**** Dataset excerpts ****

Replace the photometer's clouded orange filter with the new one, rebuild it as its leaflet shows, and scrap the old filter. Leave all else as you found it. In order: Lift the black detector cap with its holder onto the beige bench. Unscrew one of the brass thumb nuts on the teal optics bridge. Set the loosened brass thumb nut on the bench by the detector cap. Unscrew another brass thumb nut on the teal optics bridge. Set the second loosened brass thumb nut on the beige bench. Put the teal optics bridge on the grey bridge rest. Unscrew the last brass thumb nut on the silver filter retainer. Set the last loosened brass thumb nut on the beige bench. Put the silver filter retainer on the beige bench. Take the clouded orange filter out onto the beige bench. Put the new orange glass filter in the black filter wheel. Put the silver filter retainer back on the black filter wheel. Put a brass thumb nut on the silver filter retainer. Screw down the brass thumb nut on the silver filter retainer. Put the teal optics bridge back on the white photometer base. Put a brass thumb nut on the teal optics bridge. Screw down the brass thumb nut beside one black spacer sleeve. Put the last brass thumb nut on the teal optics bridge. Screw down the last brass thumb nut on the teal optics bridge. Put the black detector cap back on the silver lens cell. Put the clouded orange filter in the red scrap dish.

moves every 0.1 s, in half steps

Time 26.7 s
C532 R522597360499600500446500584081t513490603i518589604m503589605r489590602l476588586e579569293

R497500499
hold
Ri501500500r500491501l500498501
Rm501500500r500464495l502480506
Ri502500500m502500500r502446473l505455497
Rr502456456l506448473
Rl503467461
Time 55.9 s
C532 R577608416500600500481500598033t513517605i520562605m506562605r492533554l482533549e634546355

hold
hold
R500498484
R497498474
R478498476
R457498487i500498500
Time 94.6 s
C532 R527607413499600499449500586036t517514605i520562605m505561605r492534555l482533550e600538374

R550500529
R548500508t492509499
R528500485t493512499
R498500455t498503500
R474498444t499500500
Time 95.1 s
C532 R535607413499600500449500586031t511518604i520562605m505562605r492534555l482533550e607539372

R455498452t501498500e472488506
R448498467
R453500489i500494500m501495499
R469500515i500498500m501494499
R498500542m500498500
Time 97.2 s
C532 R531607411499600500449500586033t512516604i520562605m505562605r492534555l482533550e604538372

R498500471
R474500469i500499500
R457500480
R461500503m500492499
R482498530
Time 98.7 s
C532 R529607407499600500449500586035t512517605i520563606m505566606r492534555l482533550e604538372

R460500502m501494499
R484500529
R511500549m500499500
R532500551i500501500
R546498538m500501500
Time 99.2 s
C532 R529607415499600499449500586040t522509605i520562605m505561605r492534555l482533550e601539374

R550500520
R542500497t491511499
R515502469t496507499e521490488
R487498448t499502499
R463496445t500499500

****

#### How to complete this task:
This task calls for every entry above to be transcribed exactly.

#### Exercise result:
Replace the photometer's clouded orange filter with the new one, rebuild it as its leaflet shows, and scrap the old filter. Leave all else as you found it. In order: Lift the black detector cap with its holder onto the beige bench. Unscrew one of the brass thumb nuts on the teal optics bridge. Set the loosened brass thumb nut on the bench by the detector cap. Unscrew another brass thumb nut on the teal optics bridge. Set the second loosened brass thumb nut on the beige bench. Put the teal optics bridge on the grey bridge rest. Unscrew the last brass thumb nut on the silver filter retainer. Set the last loosened brass thumb nut on the beige bench. Put the silver filter retainer on the beige bench. Take the clouded orange filter out onto the beige bench. Put the new orange glass filter in the black filter wheel. Put the silver filter retainer back on the black filter wheel. Put a brass thumb nut on the silver filter retainer. Screw down the brass thumb nut on the silver filter retainer. Put the teal optics bridge back on the white photometer base. Put a brass thumb nut on the teal optics bridge. Screw down the brass thumb nut beside one black spacer sleeve. Put the last brass thumb nut on the teal optics bridge. Screw down the last brass thumb nut on the teal optics bridge. Put the black detector cap back on the silver lens cell. Put the clouded orange filter in the red scrap dish.

moves every 0.1 s, in half steps

Time 26.7 s
C532 R522597360499600500446500584081t513490603i518589604m503589605r489590602l476588586e579569293

R497500499
hold
Ri501500500r500491501l500498501
Rm501500500r500464495l502480506
Ri502500500m502500500r502446473l505455497
Rr502456456l506448473
Rl503467461
Time 55.9 s
C532 R577608416500600500481500598033t513517605i520562605m506562605r492533554l482533549e634546355

hold
hold
R500498484
R497498474
R478498476
R457498487i500498500
Time 94.6 s
C532 R527607413499600499449500586036t517514605i520562605m505561605r492534555l482533550e600538374

R550500529
R548500508t492509499
R528500485t493512499
R498500455t498503500
R474498444t499500500
Time 95.1 s
C532 R535607413499600500449500586031t511518604i520562605m505562605r492534555l482533550e607539372

R455498452t501498500e472488506
R448498467
R453500489i500494500m501495499
R469500515i500498500m501494499
R498500542m500498500
Time 97.2 s
C532 R531607411499600500449500586033t512516604i520562605m505562605r492534555l482533550e604538372

R498500471
R474500469i500499500
R457500480
R461500503m500492499
R482498530
Time 98.7 s
C532 R529607407499600500449500586035t512517605i520563606m505566606r492534555l482533550e604538372

R460500502m501494499
R484500529
R511500549m500499500
R532500551i500501500
R546498538m500501500
Time 99.2 s
C532 R529607415499600499449500586040t522509605i520562605m505561605r492534555l482533550e601539374

R550500520
R542500497t491511499
R515502469t496507499e521490488
R487498448t499502499
R463496445t500499500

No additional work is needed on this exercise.